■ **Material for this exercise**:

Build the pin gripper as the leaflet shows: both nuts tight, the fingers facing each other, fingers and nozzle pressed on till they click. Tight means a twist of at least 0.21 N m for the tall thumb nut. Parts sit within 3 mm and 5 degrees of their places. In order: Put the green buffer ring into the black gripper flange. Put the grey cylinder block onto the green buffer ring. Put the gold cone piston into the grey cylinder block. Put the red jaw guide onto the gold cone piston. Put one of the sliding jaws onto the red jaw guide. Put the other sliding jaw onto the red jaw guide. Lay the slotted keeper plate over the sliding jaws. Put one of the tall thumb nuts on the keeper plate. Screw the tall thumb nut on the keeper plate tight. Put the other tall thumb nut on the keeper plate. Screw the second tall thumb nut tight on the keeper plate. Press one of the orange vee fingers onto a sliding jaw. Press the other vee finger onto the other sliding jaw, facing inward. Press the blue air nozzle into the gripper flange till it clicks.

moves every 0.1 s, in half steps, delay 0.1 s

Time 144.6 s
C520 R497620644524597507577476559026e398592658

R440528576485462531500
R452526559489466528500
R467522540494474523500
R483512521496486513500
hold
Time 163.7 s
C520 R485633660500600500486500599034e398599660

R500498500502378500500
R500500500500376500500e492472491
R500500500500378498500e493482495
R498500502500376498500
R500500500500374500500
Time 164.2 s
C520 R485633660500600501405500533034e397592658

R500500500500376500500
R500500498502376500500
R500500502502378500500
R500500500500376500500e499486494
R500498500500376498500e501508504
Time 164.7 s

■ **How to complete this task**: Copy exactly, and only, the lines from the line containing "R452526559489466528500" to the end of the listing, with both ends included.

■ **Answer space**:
R452526559489466528500
R467522540494474523500
R483512521496486513500
hold
Time 163.7 s
C520 R485633660500600500486500599034e398599660

R500498500502378500500
R500500500500376500500e492472491
R500500500500378498500e493482495
R498500502500376498500
R500500500500374500500
Time 164.2 s
C520 R485633660500600501405500533034e397592658

R500500500500376500500
R500500498502376500500
R500500502502378500500
R500500500500376500500e499486494
R500498500500376498500e501508504
Time 164.7 s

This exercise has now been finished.